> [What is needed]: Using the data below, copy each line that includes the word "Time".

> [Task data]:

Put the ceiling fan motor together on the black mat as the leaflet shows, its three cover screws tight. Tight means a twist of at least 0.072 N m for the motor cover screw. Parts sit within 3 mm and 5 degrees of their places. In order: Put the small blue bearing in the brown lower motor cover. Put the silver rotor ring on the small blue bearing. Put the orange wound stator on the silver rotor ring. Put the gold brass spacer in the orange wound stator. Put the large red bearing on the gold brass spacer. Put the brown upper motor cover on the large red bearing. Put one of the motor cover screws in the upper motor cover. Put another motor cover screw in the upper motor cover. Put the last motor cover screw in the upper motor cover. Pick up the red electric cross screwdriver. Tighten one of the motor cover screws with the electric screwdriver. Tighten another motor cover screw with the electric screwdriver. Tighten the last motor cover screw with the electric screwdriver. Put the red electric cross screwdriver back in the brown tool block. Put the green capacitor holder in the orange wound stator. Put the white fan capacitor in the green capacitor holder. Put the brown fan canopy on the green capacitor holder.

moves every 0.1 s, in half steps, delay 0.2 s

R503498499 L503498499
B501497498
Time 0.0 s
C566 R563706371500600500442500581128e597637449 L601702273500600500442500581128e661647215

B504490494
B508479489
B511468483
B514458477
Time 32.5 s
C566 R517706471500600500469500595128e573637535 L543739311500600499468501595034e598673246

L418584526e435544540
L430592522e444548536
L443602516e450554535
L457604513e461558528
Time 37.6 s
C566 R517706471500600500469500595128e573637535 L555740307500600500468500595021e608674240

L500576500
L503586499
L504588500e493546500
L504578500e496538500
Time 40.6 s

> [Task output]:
Time 0.0 s
Time 32.5 s
Time 37.6 s
Time 40.6 s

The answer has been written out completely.